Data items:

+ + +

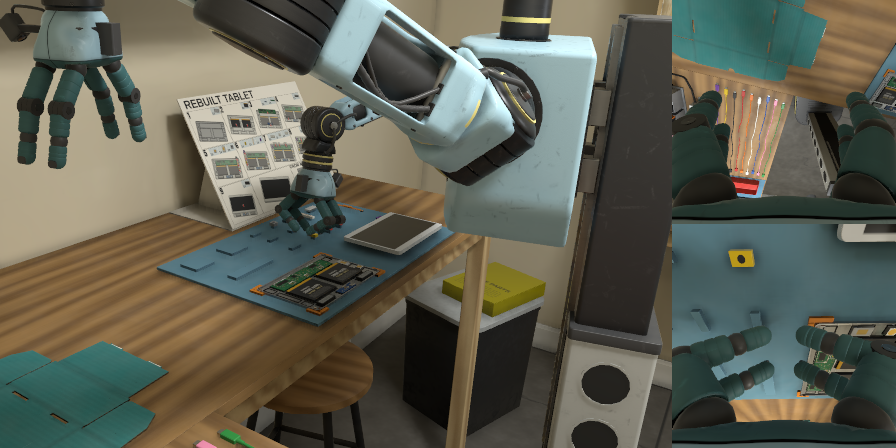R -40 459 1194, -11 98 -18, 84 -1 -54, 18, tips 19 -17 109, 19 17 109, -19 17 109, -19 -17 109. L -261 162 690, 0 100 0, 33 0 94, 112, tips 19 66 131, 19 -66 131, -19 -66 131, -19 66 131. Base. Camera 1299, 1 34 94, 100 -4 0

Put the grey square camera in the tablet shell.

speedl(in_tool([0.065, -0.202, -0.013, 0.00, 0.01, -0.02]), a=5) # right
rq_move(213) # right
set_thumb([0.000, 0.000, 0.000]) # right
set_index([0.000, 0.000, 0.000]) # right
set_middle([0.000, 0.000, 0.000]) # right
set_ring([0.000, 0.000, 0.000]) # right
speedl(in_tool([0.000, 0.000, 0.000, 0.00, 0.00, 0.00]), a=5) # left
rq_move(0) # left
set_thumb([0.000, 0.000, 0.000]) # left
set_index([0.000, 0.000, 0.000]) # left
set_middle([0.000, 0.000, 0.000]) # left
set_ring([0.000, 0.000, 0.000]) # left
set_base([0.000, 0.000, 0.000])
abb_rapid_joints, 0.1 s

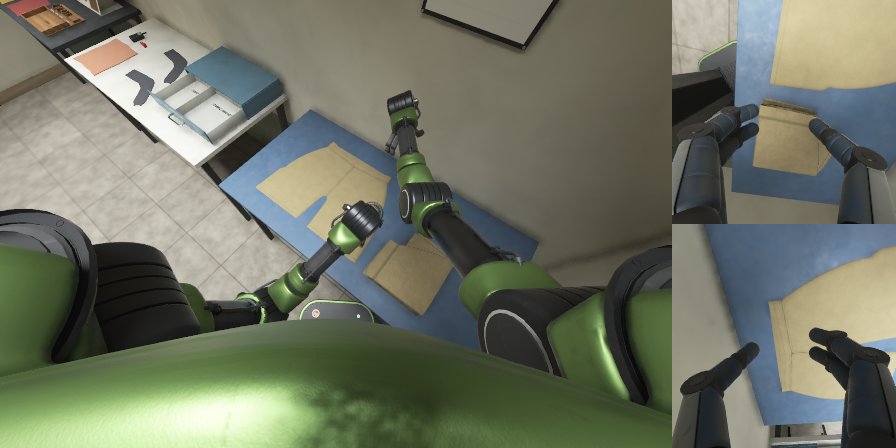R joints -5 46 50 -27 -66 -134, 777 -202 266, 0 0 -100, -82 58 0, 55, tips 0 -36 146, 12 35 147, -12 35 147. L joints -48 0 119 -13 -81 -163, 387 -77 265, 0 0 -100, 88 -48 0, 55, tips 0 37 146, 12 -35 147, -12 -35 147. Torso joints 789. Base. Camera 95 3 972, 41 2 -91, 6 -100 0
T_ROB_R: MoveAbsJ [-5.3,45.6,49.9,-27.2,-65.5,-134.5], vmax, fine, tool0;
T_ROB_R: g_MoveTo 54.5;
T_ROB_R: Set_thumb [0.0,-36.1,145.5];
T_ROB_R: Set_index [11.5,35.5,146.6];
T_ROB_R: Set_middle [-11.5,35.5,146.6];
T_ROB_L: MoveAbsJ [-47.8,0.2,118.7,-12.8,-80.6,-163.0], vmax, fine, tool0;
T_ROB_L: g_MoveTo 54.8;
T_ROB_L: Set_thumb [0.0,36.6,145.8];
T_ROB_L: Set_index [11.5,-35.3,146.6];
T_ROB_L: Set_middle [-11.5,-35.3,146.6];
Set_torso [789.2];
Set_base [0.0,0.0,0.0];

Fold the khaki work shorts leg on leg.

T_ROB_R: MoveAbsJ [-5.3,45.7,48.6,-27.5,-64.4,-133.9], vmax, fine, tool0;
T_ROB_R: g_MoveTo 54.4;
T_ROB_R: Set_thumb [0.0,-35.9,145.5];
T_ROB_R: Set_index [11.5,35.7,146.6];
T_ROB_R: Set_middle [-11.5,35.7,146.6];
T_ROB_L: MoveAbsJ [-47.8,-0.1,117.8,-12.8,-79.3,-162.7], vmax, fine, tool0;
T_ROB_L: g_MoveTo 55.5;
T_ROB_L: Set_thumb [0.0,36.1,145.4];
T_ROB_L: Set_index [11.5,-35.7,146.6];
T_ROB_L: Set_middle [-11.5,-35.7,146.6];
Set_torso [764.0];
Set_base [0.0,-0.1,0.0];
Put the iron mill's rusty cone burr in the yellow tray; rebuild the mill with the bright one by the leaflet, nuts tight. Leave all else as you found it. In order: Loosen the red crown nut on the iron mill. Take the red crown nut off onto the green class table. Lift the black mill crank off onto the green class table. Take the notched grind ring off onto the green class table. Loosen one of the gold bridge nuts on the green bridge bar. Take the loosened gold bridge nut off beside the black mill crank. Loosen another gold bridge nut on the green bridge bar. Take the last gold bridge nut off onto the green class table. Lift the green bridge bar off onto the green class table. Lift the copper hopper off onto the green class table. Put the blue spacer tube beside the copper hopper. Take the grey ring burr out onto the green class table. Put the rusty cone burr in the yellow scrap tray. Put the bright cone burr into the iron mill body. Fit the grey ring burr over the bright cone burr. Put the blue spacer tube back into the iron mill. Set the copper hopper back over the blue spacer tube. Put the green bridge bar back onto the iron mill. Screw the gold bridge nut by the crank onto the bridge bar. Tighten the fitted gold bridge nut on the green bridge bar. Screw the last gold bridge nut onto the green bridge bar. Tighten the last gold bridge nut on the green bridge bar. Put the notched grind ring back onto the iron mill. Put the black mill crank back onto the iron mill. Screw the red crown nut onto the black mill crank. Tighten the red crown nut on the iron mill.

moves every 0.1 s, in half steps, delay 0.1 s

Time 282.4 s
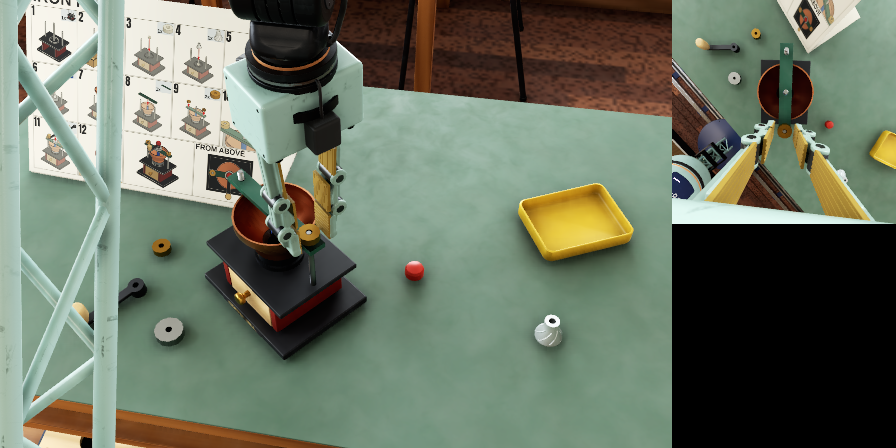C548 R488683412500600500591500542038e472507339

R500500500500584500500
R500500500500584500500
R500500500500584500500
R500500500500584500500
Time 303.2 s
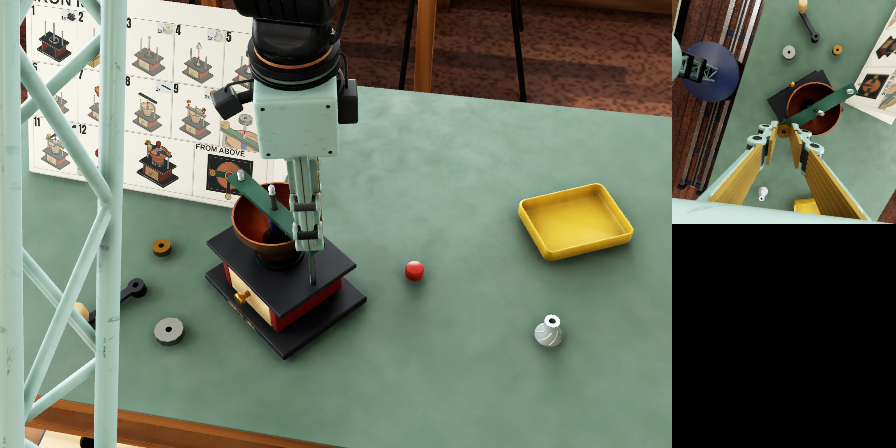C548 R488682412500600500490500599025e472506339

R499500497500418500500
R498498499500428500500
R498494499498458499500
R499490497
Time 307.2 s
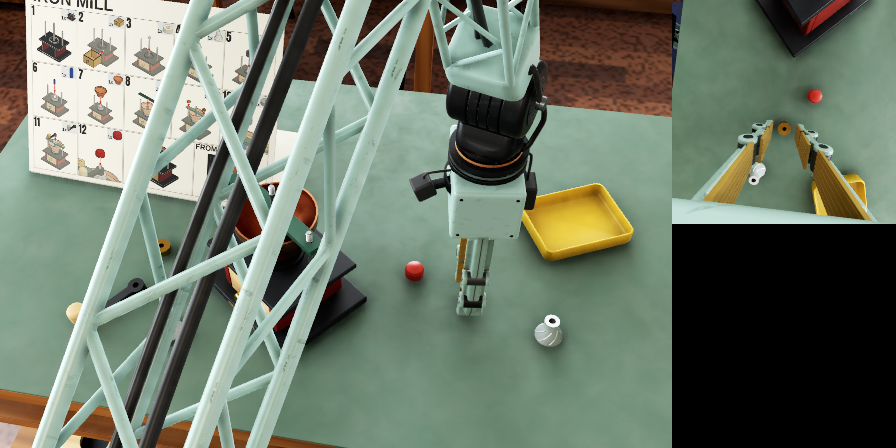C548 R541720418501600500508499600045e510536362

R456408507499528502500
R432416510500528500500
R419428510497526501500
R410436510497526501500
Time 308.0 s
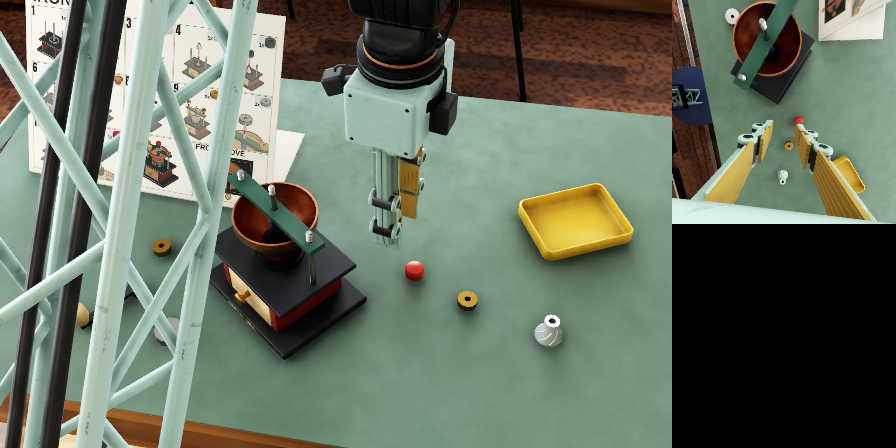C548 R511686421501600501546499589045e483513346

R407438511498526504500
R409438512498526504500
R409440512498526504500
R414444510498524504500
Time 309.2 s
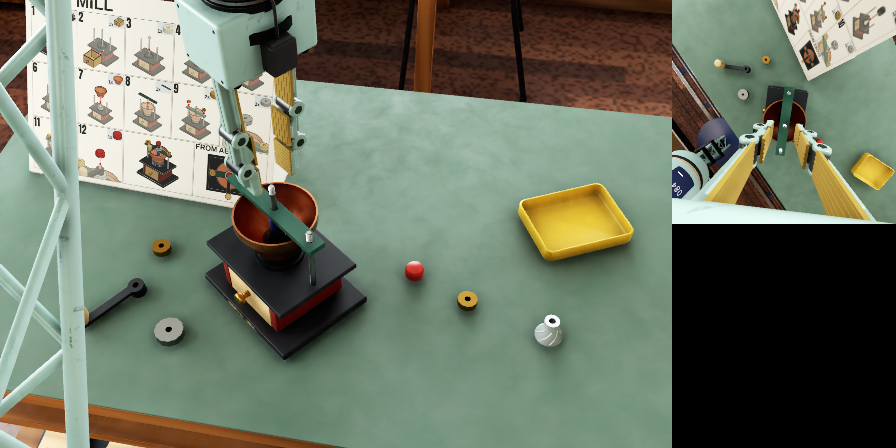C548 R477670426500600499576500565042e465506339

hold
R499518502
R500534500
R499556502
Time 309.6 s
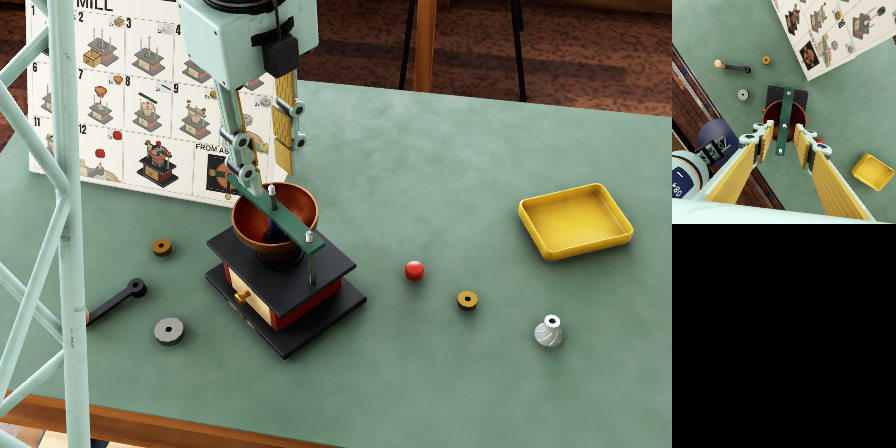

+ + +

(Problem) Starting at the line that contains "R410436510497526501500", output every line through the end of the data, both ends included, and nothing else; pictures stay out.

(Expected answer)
R410436510497526501500
Time 308.0 s
C548 R511686421501600501546499589045e483513346

R407438511498526504500
R409438512498526504500
R409440512498526504500
R414444510498524504500
Time 309.2 s
C548 R477670426500600499576500565042e465506339

hold
R499518502
R500534500
R499556502
Time 309.6 s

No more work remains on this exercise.